Using internet from WiFi in seperate subnet

So I searched for this in forum but I could not find anything.

I want to take internet from school wifi and bridge it to lan. But the wifi gives ip in 10.1.1x.xx form. What I want is using school net in my small 192.168.1.xx form network. So I basicly need some setup that bridges these two interfaces but with a different DHCP server in lan side.

I don't want them to be isolated so for example with ip my laptop must be able to reach in school network.

How can I do this?

Thank you..

You cannot have 2 DHCP servers on the same broadcast doman. Please explain more clearly what you mean.

If you connect via a router, you won't be isolated, the network is upstream.

If your device is capable, you can:

  • make an SSID that connects to your school AP
  • Bridge it to LAN
  • Disable DHCP on LAN
  • Done!

When you connect to your LAN SSID, you should get IPs from the upstream device.

One caveat: you must ensure your LAN IP is with the range in order to be able to reach the device.

connecting two different subnets is called routing, you connect wan of router to school net and lan of router to your personal net. all done. should work out of box

1 Like

I tried this but couldn't make it work. I set wifi to client mode and created interface wwan for it and associated the interface with wan firewall zone. So wwan normally takes ip from school networks dhcp server. I don't want lan to take ip from school network. Instead I want lan to use its own dhcp server in order to create a local environment which is in 192.168.1.x form. But also has internet connection through wwan (school network).

I hope I can describe myself now.

Make sure to check IT policy at your school and get permission from network administrator before you connect a router to the network!

I'm managing the school network :smiley:

We have no it in school and before me there were no wifi in school. I encouraged school administration to make a deal with zyxel and now we have 1gbps wifi everywhere.

So I got permission from myself :smiley:

Are you sure you want a separate subnet with a firewall and everything? Or do you just want to extend your network more?

1 Like

I just want to route the internet connection of wwan (school network with ip structure like 10.1.12.x) ( also in wan firewall) to lan clients (which have ip in form of 192.168.1.x and in lan firewall) and also I want to prevent from double-NAT because school network has its own NAT and lan interface also has NAT in it.

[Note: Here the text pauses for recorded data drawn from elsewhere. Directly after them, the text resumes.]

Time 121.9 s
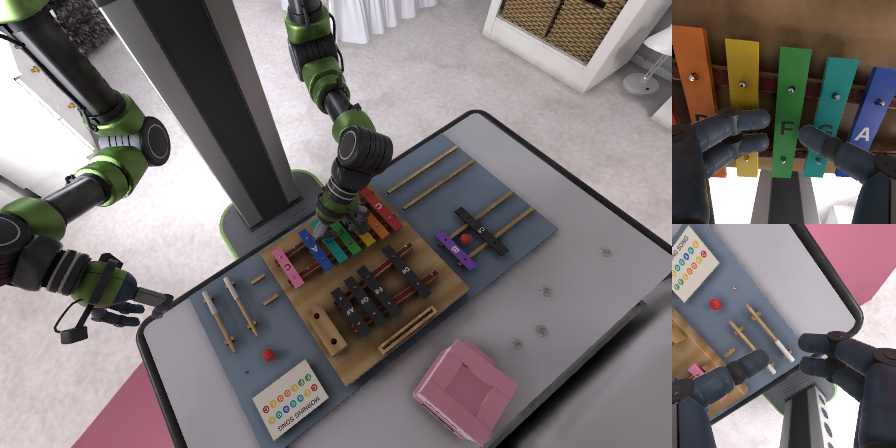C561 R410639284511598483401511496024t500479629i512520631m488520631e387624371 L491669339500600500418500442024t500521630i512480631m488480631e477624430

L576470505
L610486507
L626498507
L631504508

All of the firewall settings in default. And lan interface has static ip ( and DHCP enabled. I'm communicating with device via lan interface.

It's not clear what's not working. Here's what you should have:

start with a factory reset.

create WWAN in client mode: with ip in 10.x.x.x range

create separate WLAN SSID bridged to wired lan: with ip in 192.168.x.x range

done. it should just work.

However, it will inevitably have NAT. The only way to avoid that is to add routes to the main router to tell it to route 192.168.x.x to your device. If you do that, you can turn off masquerade on your device.

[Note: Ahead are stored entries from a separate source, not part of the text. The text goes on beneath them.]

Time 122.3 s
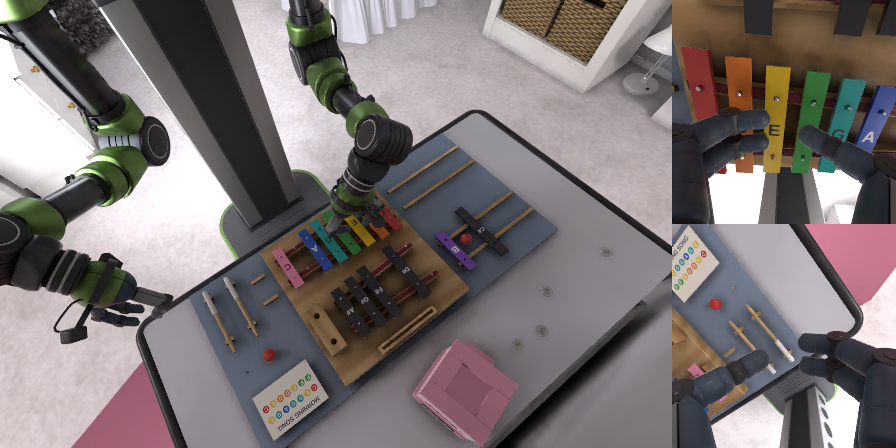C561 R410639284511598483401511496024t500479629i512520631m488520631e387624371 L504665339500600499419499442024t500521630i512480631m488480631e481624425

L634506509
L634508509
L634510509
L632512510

I think my problem was with masquerade in firewall. It was on while I'm trying everything.

Actual problem was routing between wwan and lan interfaces and I was also thinking it is a firewall problem because wan in itself was able to connect internet and also lan were working fine except for internet access.

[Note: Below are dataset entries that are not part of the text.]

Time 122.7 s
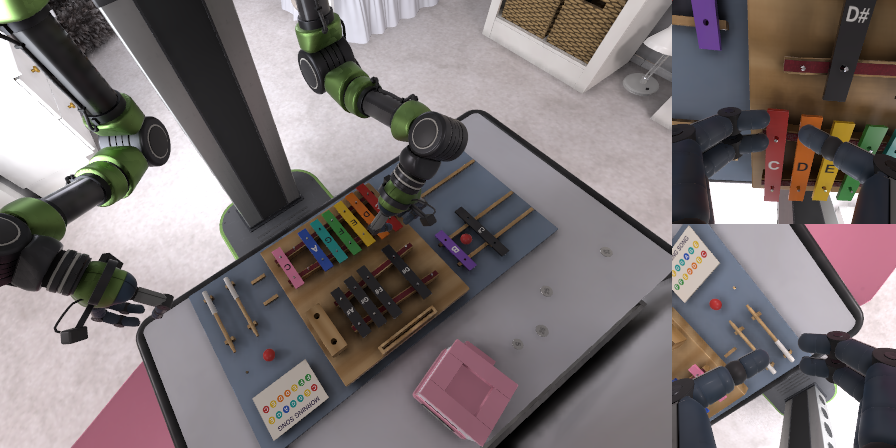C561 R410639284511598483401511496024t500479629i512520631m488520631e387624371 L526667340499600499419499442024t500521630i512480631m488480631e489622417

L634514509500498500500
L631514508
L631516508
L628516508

I will try your solution and report here in 1h.

if you have set up a route on the main router to send 192.168.x.x to your device, then you can turn off masquerade. Also you can put the WWAN interface into the LAN firewall zone, then you will have no issue forwarding between WWAN and LAN, but you will also have no firewall (or rather, your main router will be the only firewall). If you want a firewall between your 10.x.x.x and your 192.168.x.x you should keep the WWAN in the WAN firewall zone and then set up the firewall to do the filtering you require (by default, all incoming stuff is firewalled entirely).

I want firewall because I will use UDP under lan therefore I want to restrict any UDP session coming from WWAN.

Main router of school already has bunch of vlan and subnets on it and this setup will be temporary so I don't want to mess with main router.

Thank you for your effort I will report any updates.

For minimal interaction with the upstream network you should use masquerade (NAT). This will have your router act like a user on one IP address (usually obtained by DHCP) on the school network. Internet requests from the LAN of your router will be routed out to the school. Incoming connections from the school to your router will be blocked by the firewall.

This is basically the same as the default configuration. There's no need to create a 'wwan' network just detach the Ethernet port from 'wan' and use a wifi client instead.

I created wwan because I'm also using one of the two ports of the router as a wifi to ethernet adapter which uses school network directly.

And you know what you are doing?

Something wasn't working with wan to lan routing so I opened thread for this. Rest was ok.

by default the firewall completely blocks wan to lan routing (only allowing related traffic responding to connections initiated from the LAN) this may be your main issue? If you want full routing between the two, place the WWAN into the LAN firewall zone.